Em princípio, o Surrealismo era a variante francesa de mais uma das vanguardas artísticas que proliferavam na Europa da época: o Expressionismo na Alemanha, o Futurismo na Itália ou na Rússia, e o Dadaísmo na Suíça. Foi a partir do diálogo com esse último, aliás, que o grupo foi formado.

Em comum, todas elas questionavam as fronteiras entre a arte e a vida, mobilizando seus princípios estéticos em favor de uma nova concepção da realidade, diferente da mera representação “realista”.

Mas o desenvolvimento do Surrealismo foi revelando que, mais que uma vanguarda como as outras, com um começo, meio e fim datado no tempo, o movimento expressava um verdadeiro estado de espírito, ou seja, uma forma de tomada de posição – existencial e política – diante do mundo.

Tanto é assim que ele sobreviveu à própria autodissolução, decretada por ­Breton em 1969, tendo continuado a manifestar-se na França, na Bélgica, no Brasil, nos Estados Unidos e em vários outros países.

E tentar dar conta dessa abrangência é, sem dúvida, o principal mérito da exposição blockbuster Surrealismo: Primeiro e Sempre, aberta em setembro no Centro Pompidou, em Paris, em celebração ao centenário do movimento.

A exposição fica no Pompidou até janeiro e segue, em 2025, para Madri, Hamburgo e Filadélfia – a ideia é que cada museu, espelhando a proposta original da exposição, conte também sua própria histó­ria do Surrealismo.

A curadoria, ao mesmo tempo, minimiza os aspectos políticos do movimento

O museu francês apresenta o movimento não apenas por meio de suas figuras mais conhecidas, do grupo original parisiense, mas em toda a sua diversidade histórica, geográfica – e, inclusive, de gênero.

Vemos em cena uma perspectiva que, na sua oposição radical à racionalidade burguesa, a mesma que havia levado o mundo à Primeira Guerra Mundial, explorou múltiplos caminhos estéticos e políticos. Como escreve Breton no primeiro manifesto, publicado em outubro de 1924, “não é o temor da loucura que vai nos obrigar a içar a meio pau a bandeira da imaginação”.

A exposição reúne documentos literários, desenhos, pinturas, fotografias e filmes emblemáticos do Surrealismo. São apresentadas obras de Salvador Dalí, de René Magritte, de Pablo Picasso, Giorgio de Chirico, de Max Ernst, de Joan Miró, dentre muitos outros. Mas estão lá também trabalhos de mulheres surrealistas, geralmente relegadas ao segundo plano, tais como Leonora Carrington, Grete Stern, Remedios Varo, Ithell ­Colquhoun, Dora Maar e Dorothea Tanning.

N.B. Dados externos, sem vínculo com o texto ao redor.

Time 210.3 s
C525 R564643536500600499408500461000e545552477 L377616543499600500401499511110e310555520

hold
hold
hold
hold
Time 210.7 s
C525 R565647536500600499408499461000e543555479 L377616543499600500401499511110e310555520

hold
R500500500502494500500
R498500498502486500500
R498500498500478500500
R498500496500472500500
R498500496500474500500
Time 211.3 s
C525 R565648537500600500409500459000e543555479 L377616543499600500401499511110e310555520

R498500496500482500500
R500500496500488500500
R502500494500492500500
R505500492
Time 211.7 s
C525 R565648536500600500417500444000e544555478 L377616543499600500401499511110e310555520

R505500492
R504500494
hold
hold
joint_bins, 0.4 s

O percurso começa por um corredor escuro pouco criativo, em que estão expostos retratos fotográficos dos primeiros membros do grupo. O objetivo é, aparentemente, nos fazer adentrar na atmosfera surrealista para, a partir daí, chegarmos ao núcleo da exposição, uma sala redonda cujo centro é ocupado pelo manuscrito original do manifesto.

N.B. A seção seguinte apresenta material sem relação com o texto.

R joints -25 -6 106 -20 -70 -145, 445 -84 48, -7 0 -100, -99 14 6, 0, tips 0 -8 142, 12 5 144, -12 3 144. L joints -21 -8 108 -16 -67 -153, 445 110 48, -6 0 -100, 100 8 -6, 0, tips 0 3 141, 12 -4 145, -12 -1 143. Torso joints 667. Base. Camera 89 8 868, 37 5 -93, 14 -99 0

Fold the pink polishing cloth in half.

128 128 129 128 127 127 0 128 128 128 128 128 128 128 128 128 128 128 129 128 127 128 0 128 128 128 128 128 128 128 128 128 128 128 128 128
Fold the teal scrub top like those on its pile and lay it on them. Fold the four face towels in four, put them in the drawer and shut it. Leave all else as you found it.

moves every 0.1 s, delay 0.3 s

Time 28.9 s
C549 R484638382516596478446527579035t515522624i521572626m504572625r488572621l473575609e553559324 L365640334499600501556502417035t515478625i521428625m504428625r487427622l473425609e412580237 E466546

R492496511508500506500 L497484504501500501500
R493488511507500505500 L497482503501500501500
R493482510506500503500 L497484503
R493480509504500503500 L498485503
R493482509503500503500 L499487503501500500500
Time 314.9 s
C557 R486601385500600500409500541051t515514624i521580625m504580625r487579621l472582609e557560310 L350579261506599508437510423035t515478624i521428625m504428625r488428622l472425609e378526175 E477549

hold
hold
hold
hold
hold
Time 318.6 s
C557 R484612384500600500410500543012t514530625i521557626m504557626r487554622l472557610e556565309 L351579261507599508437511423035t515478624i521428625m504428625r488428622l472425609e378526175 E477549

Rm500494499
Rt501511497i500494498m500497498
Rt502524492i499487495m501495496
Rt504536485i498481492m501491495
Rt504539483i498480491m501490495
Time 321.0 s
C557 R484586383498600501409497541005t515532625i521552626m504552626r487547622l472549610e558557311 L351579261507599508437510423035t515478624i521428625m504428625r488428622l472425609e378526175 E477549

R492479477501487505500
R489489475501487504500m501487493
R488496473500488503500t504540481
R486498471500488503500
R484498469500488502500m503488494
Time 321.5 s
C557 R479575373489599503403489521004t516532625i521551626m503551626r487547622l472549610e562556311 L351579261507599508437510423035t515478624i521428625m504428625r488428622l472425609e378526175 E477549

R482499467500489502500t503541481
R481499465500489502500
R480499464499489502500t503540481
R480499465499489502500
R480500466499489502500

Ao fundo, escutamos a voz do próprio Breton – recriada por Inteligência Artificial – lendo alguns trechos do texto, opção no mínimo paradoxal, dada a crítica radical dos surrealistas ao progresso técnico.

Em torno do manifesto, a exposição organiza-se em 13 capítulos, inspirados em personagens precursores (como Lautréamont, Lewis Carroll e Sade) ou em temas (a floresta, a noite, o sonho, o erotismo…) explorados pelo movimento.

O trajeto segue a forma de espiral, não sem causar alguma vertigem, em meio à diversidade de objetos e materiais a que somos confrontados.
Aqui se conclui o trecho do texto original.